Старый мой одноклассник по имени Ихиель держит прелестного голубоглазого мальчугана с крохотной кипой на голове, за ними женщина с продуктовой тележкой, заполненной до самого верха. Он подходит ко мне, светясь неподдельной радостью, немного раздобревший, с животиком, вспотевший… Одним словом, настоящий отец семейства, но малыш у него просто чудо природы. Начинает говорить о себе, и в голосе его неподдельная гордость. Он уже завершил учебу в колледже, выпускающем правоведов, и имеет все основания ожидать хорошего назначения в один из офисов на Западном берегу Иордана, где растут как грибы новые поселения – там как раз требуется человек на должность юридического советника округа Самария. Его жена – высокая и, на мой взгляд, несколько костлявая, лицо умное, но слишком уж бледное, на голове некое подобие шляпки, глядит на меня она с явным подозрением. «Это… Дина… – говорит Ихиель, почему-то чуть запинаясь. – Мы вместе учились… в одном классе. Как-то раз я говорил тебе о ней…»
«А у вас уже есть малыш!» – вырывается у меня. И что-то притягивает меня к ребенку на рукаху Ихиеля. «Можно мне подержать его чуть-чуть?» В своем голосе я различаю просительные ноты. Счастливый отец, светясь от гордости, осторожно передает мальчугана из рук мне в руки, в то время как расширившиеся глаза его жены полны тревоги. Этот малыш мог быть моим – в свое время Ихиель и я… словом, он был насмерть в меня влюблен. Ребенок у меня на руках невесом, этакий уютный и теплый клубочек плоти. Меня переполняет желание не выпускать его из своих рук, я легко прикасаюсь к его шелковистым волоскам, а он, прильнув ко мне, вглядывается в мое лицо, а затем медленно своей крошечной ручонкой стягивает со своей головы кипу и протягивает мне. Я улыбаюсь в ответ и целую его, а потом возвращаю отцу вместе с кипой, но не могу удержаться, чтобы не поцеловать его еще раз. «Он совсем меня не испугался», – говорю я родителям малыша. Я как-то не очень хорошо себя чувствую, пока Ихиель болтает о делах далекой школьной поры, сыпя уже давно позабытыми мною именами одноклассников. Кончается тем, что на обрывке бумаги он пишет мне номер своего телефона, прибавляя, что однажды встречал моего мужа… «Он ведь преподает в университете, не так ли?»

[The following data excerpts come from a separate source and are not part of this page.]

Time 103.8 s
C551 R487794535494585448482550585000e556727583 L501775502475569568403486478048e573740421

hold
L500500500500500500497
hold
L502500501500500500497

В супермаркете я провела не меньше часа с минимальным удовольствием. О чеке лучше всего не думать. И отец, и мама, как всегда, были правы. В итоге я поручила наполненную сама не знаю чем коляску арабскому юноше, чтобы он докатил ее до моего дома. Начинающийся закат обливал теплом цвета расплавленной меди; автобусы, поднимавшиеся из Нижнего города, освобождались от человеческого роя, улица полна детей. Я иду перед продуктовой тележкой, непрерывно подталкивающей меня в спину. Молодые арабы, идущие нам навстречу с пустыми уже тележками, судя по всему, знакомы с моим провожатым. Они дружески окликают его, похлопывая по спине, и что-то говорят, что заставляет его несколько принужденно улыбаться, он бросает на меня взгляд, мне кажется, что приятели предлагают ему поменяться местами, уж не моя ли красота тому причиной? Возле уличного фонаря я вынуждена остановиться – у меня вдруг сжимается сердце. Это несомненно какой-то знак. Что бы это могло значить? Я снова извлекаю всегда готовый блокнот и листаю его в поисках чистой страницы. Это возникло у меня в голове во время пребывания в супермаркете. Ее возраст – «тридцать-плюс» интеллектуальная внешность, типичная неудачница, недолгое время была замужем. Она крадет ребенка из продуктовой тележки, оставленной возле входа в магазин. Время вечернее, сумерки. Улица полна народа, заходящее солнце окрашивает все расплавленной медью.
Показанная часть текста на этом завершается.